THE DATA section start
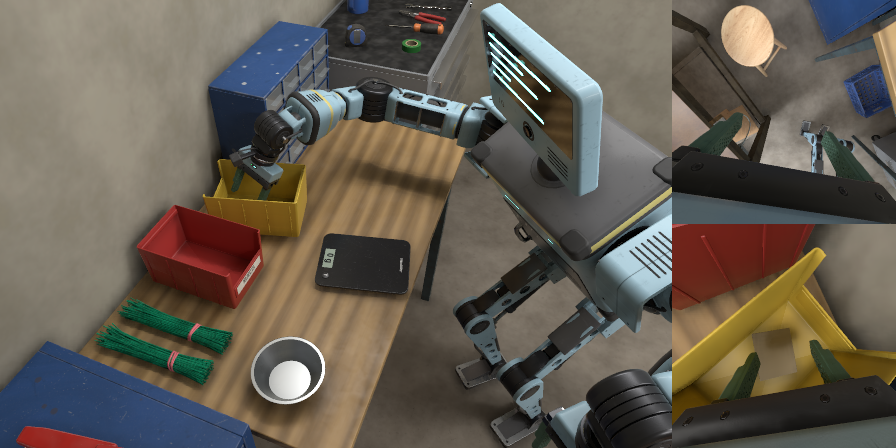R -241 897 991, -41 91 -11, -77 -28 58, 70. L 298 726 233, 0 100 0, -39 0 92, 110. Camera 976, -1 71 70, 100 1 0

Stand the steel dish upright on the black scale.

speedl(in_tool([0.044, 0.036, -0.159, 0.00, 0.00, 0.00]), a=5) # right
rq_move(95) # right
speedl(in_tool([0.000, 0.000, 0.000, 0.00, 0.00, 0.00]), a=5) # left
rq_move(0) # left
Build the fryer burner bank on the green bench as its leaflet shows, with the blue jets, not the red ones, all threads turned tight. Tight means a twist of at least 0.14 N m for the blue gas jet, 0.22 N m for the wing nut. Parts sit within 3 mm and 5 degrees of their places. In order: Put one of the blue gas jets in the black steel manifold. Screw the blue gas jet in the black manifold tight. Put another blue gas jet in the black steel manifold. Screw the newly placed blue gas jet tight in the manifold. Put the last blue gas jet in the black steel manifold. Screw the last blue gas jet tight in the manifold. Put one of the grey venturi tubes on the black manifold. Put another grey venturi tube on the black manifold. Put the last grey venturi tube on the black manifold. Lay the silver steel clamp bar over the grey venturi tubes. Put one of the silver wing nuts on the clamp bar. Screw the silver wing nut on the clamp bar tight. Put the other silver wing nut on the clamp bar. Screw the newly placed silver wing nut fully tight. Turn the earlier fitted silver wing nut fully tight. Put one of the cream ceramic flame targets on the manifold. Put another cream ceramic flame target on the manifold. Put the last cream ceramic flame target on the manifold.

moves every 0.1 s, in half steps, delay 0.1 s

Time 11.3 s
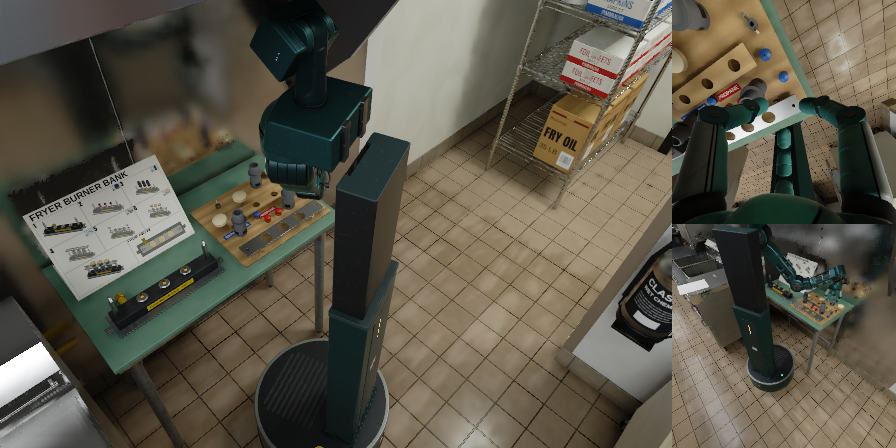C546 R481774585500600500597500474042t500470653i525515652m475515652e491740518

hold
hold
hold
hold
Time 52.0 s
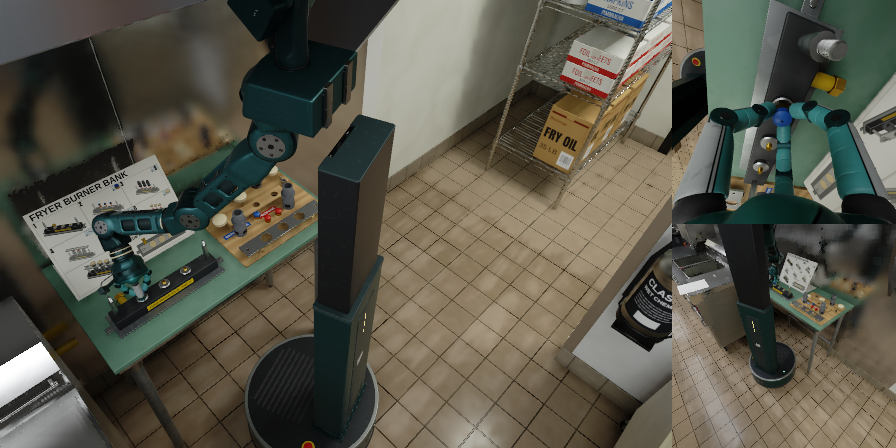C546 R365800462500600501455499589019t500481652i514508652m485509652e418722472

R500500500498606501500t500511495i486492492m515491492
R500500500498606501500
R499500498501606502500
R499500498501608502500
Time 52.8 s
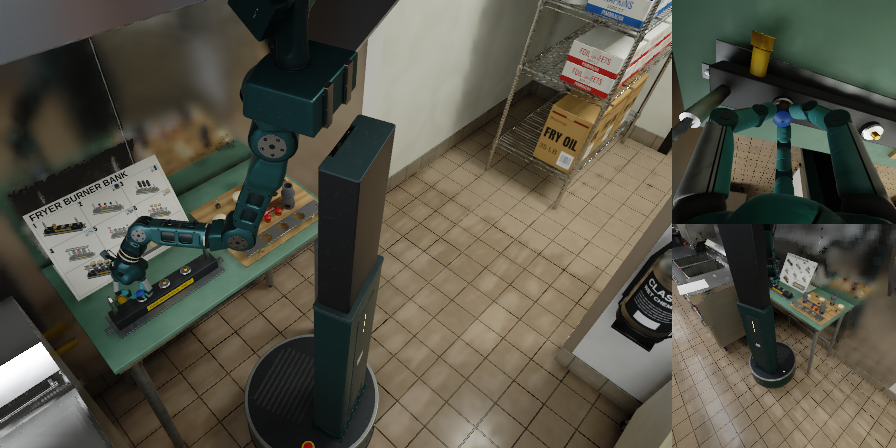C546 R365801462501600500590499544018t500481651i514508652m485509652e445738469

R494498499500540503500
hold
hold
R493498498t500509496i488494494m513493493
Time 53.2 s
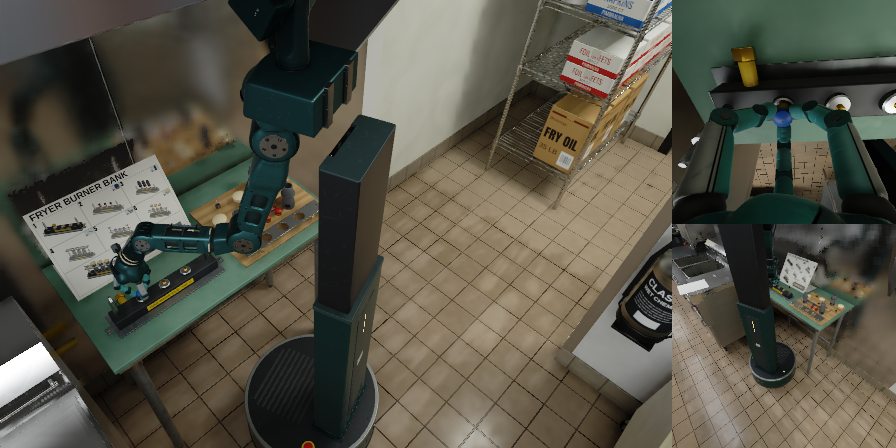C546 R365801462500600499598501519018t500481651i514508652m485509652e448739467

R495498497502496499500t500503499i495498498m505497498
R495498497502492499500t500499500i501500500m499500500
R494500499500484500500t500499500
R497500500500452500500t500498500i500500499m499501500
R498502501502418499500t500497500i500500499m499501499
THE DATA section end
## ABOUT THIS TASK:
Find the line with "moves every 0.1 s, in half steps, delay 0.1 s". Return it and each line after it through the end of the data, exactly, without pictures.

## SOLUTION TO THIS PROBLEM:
moves every 0.1 s, in half steps, delay 0.1 s

Time 11.3 s
C546 R481774585500600500597500474042t500470653i525515652m475515652e491740518

hold
hold
hold
hold
Time 52.0 s
C546 R365800462500600501455499589019t500481652i514508652m485509652e418722472

R500500500498606501500t500511495i486492492m515491492
R500500500498606501500
R499500498501606502500
R499500498501608502500
Time 52.8 s
C546 R365801462501600500590499544018t500481651i514508652m485509652e445738469

R494498499500540503500
hold
hold
R493498498t500509496i488494494m513493493
Time 53.2 s
C546 R365801462500600499598501519018t500481651i514508652m485509652e448739467

R495498497502496499500t500503499i495498498m505497498
R495498497502492499500t500499500i501500500m499500500
R494500499500484500500t500499500
R497500500500452500500t500498500i500500499m499501500
R498502501502418499500t500497500i500500499m499501499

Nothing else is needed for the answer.